Friday, August 19, 2005

First, last, and everything

Listening to: Mahler, Kindertotenleider

Yesterday was the first day of school and despite a few hitches here and there, it went off rather well. Lilly started 1st grade and despite her studious nature, was characteristically phlegmatic about everything.

"How did you like your teacher?"

"I like her."

"What did you do today?"

"Nothin'"

Marni, on the other hand, beside herself with the completion of her first day of the final year of pre-school, gave a step-by-step account of everything that happened. In case you're wondering, not a lot goes on in pre-school but don't tell Marni. As far as she's concerned, it's a veritable bee-hive of activity.

Pre-schhol? I don't get it, frankly. All of my children will have attended two years of pre-school prior to kindergarten but I'm wondering if it's done much other than expose them to the classroom. Everyone I knows sends their kids to pre-school so why don't we just start our kids in school at age three? Make it fourteen years of school instead of twelve.

Zeke started his first day of pre-school and I was afraid dropping him off would be traumatic. Indeed, as I escorted him through the classroom, trying to get him interested in various distractions ("SEE?!? New friends!!! Your teacher!!! A Guinea Pig!!!"), he wasn't having it and kept his grip firm on my leg. Finally, a box of toy cars caught his attention (or "Tars" in his insistentence on inverting his 'C's' and 'T's'). With him elbow deep in the box of tars, I was able to sneak out the door and make my escape.

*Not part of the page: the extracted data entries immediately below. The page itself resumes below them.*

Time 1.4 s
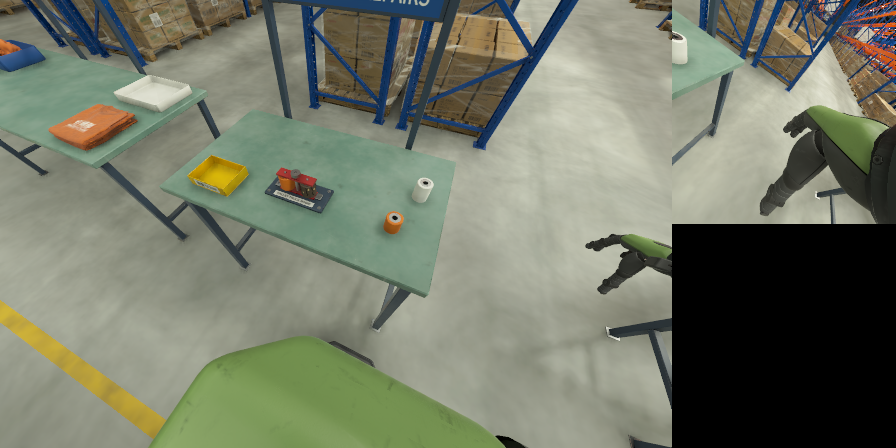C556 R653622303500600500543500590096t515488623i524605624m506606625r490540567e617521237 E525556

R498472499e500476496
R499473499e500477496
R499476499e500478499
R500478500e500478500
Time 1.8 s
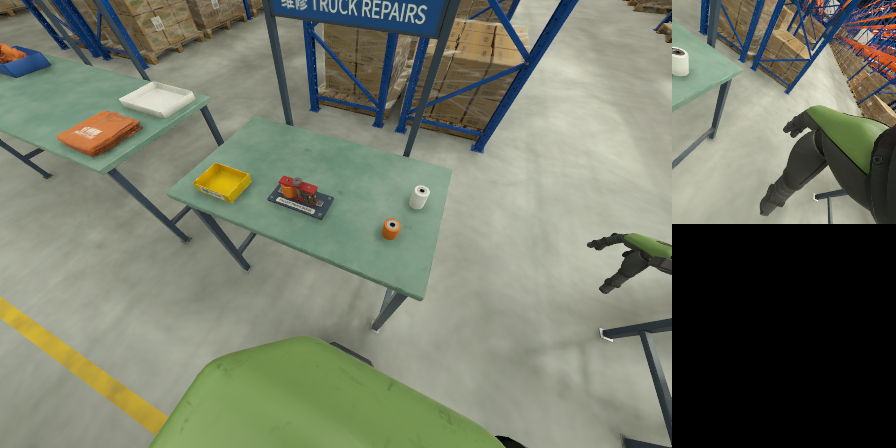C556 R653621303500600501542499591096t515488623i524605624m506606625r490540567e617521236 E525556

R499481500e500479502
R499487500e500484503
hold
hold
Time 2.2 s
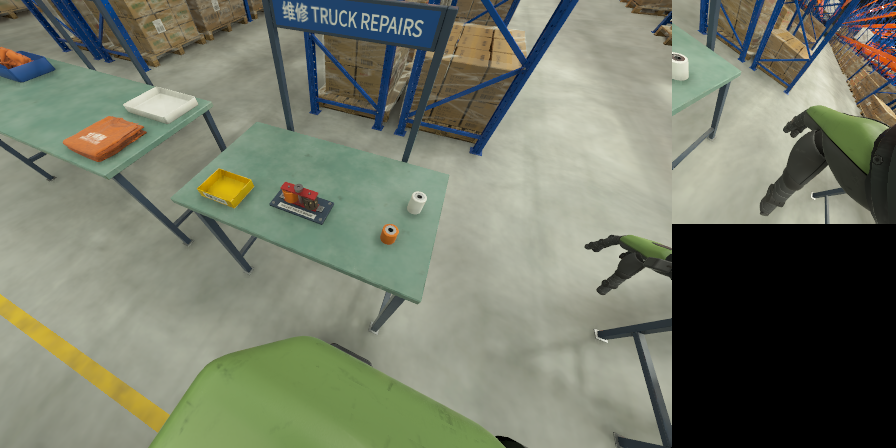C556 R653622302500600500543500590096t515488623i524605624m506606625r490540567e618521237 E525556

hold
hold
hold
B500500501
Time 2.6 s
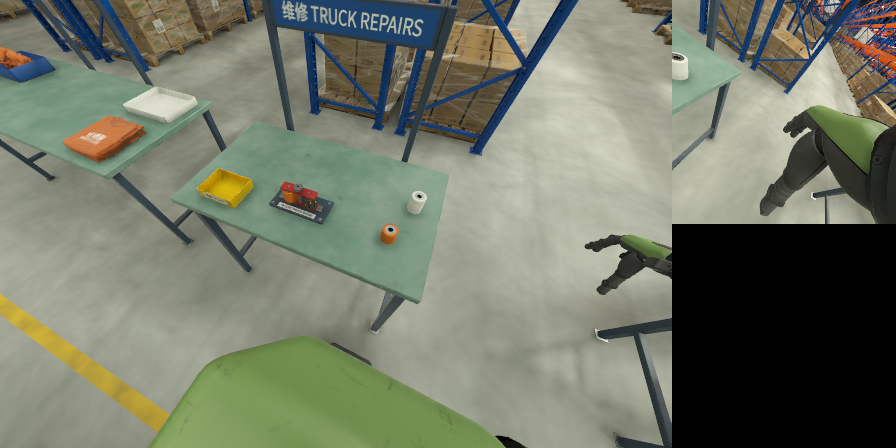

Yet, it was traumatic. My heart was breaking. My baby was in school. Probably not the heartbreak that's going on over at Vicki's site but still, a cold slap in the face as I saw my little man take another step out of infancy.

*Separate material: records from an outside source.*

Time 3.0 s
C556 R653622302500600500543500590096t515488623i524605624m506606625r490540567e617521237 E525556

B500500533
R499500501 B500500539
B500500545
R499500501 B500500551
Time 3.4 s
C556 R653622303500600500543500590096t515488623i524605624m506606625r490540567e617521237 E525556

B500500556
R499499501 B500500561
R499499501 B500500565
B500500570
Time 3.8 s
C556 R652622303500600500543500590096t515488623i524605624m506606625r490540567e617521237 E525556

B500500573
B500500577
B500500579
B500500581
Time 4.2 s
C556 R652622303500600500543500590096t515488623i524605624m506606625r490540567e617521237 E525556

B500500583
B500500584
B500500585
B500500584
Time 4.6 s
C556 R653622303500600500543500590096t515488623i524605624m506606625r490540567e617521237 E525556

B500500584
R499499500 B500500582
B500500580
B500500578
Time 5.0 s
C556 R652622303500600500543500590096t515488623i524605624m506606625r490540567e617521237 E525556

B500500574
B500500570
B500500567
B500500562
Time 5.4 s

I'm learning that along with the joy, parenthood is a matter of heartbreak by degrees.

7 comments:

landismom said...

Great post. Your first grader sounds a lot like mine (although we haven't started the school year yet). A typical exchange:

Me: What did you do at school today, Bee?

Bee: Do I have to tell you?

Me: Are you six or sixteen?

melody said...

Dude, it's all about the tars.

Angel said...

Awwww, I remember bawling when my daughter started Kindergarten. And she didn't go to preschool, but we think we're going to send our son next year. That boy is SO full of energy, *I* need the break! lol

Bernadette said...

How I appreciated this post and your musical reference. Mahler understood the nuances of parting and reconnecting--the sunshine being overwhelmed by the storm. Your children will cherish your understanding in these matters, Jim!

Glitzy said...

wow...they're all off in school now, eh? Amazing how time flies, I'm sure.

Hank said...

I was all set to get emotional when I dropped the Older Boy off at his first day of Kindergarten. His school is but 3 miles from our house, but I didn't control for the first day of school spike in traffic. We about 5 minutes late for school, I ran him into the room, had him sit down with the other kids in the circle on the rug and bolted. There was no time for the tearful goodbye.

Speaking of Kindergarten and Preschool, based on my memories of early elementary school, Preschool is now the equivalent of what Kindergarten used to be. I remember finger painting and playing and taking naps and having snacks in Kindergarten. First grade was where academics started: reading, math, etc. But the Older Boy learned to read in Kindergarten. He learned some math. Kindergarten used to be about getting used to the classroom. Now its the start of learning. If you're going to get anything out of Kindergarten you need to have gone to Preschool so you understand how to behave in the classroom.

vicki said...

I do love your writing so much- I missed it for a few days! Your tastte in music is quirky but good, too. :-)
Every little step they take away from you is a milestone- and strangely, some of the regressions are as well. I envy you your little girls, especially today. A preschool tummy to snuffle would be just the thing.

The high school response to "what did you do at school today?" was, "It doesn't matter." I always found that off-putting and sad. Last night she chatted fro hours about her new books, her new classes, her new apartment. Ain't life grand? (snif!)